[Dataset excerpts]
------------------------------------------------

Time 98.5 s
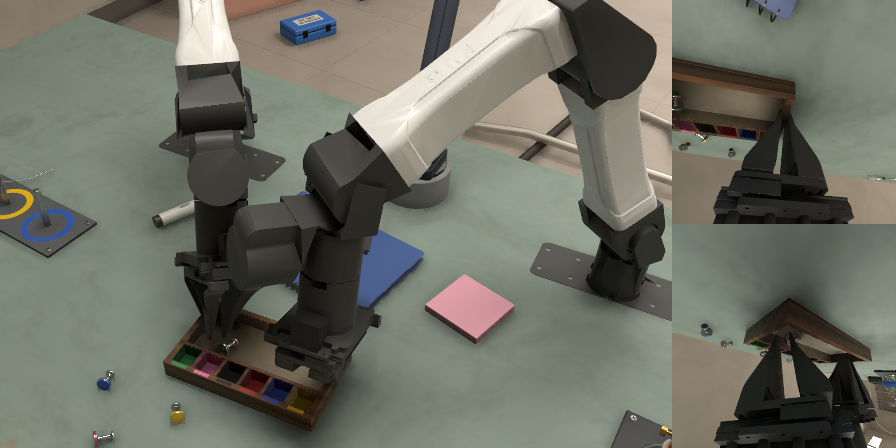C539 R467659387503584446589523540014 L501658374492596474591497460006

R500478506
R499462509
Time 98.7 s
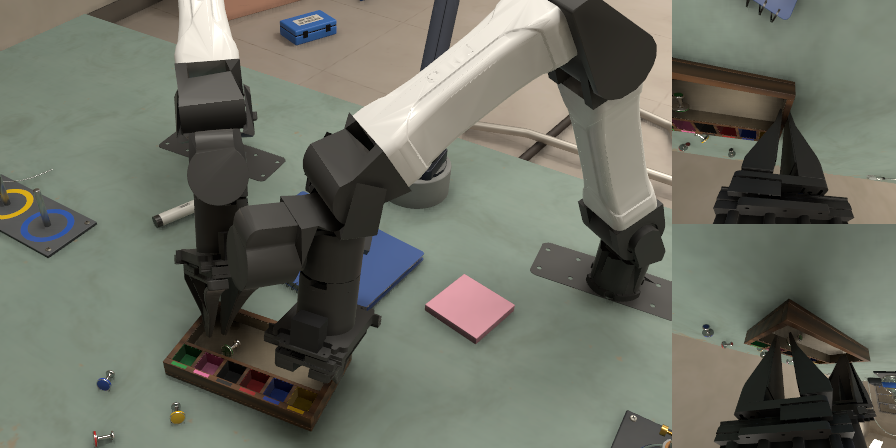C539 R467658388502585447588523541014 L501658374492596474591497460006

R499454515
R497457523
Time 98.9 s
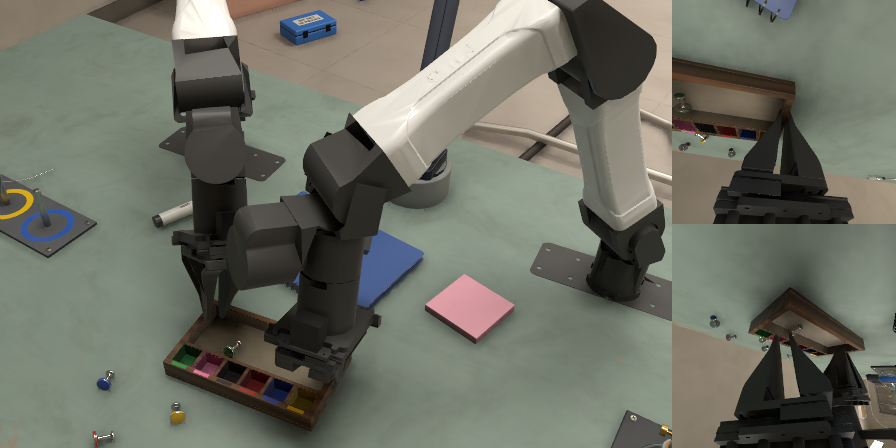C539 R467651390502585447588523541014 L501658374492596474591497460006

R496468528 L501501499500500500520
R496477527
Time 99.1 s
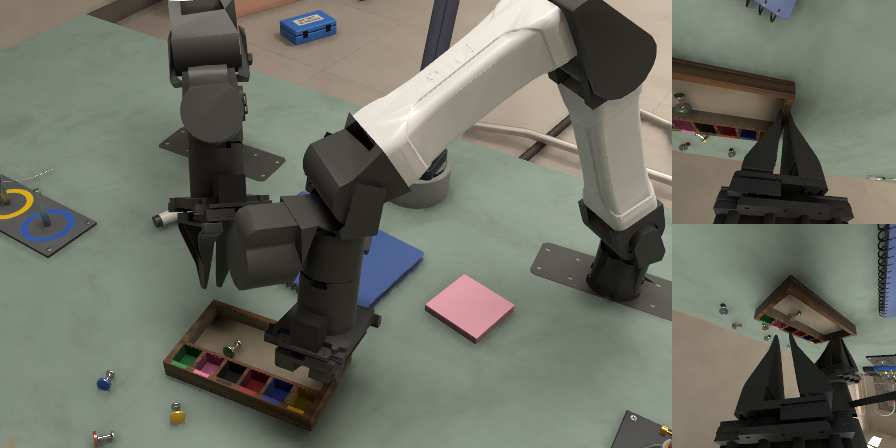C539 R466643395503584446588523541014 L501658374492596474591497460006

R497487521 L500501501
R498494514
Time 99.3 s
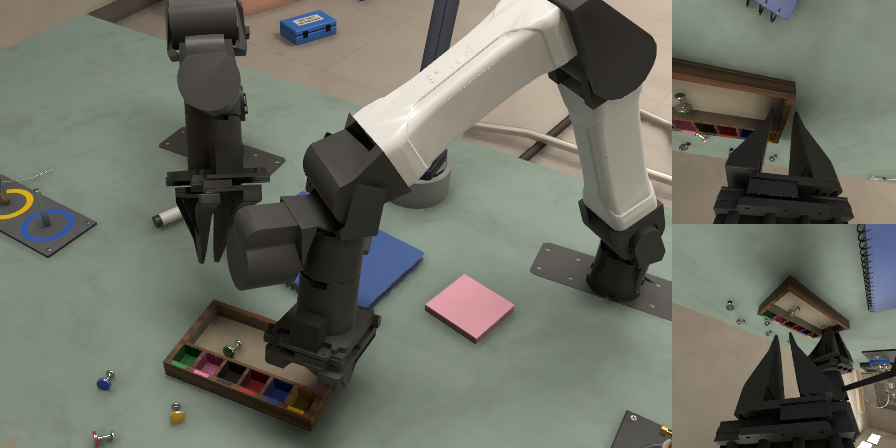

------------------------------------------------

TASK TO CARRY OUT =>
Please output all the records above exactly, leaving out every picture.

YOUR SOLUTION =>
Time 98.5 s
C539 R467659387503584446589523540014 L501658374492596474591497460006

R500478506
R499462509
Time 98.7 s
C539 R467658388502585447588523541014 L501658374492596474591497460006

R499454515
R497457523
Time 98.9 s
C539 R467651390502585447588523541014 L501658374492596474591497460006

R496468528 L501501499500500500520
R496477527
Time 99.1 s
C539 R466643395503584446588523541014 L501658374492596474591497460006

R497487521 L500501501
R498494514
Time 99.3 s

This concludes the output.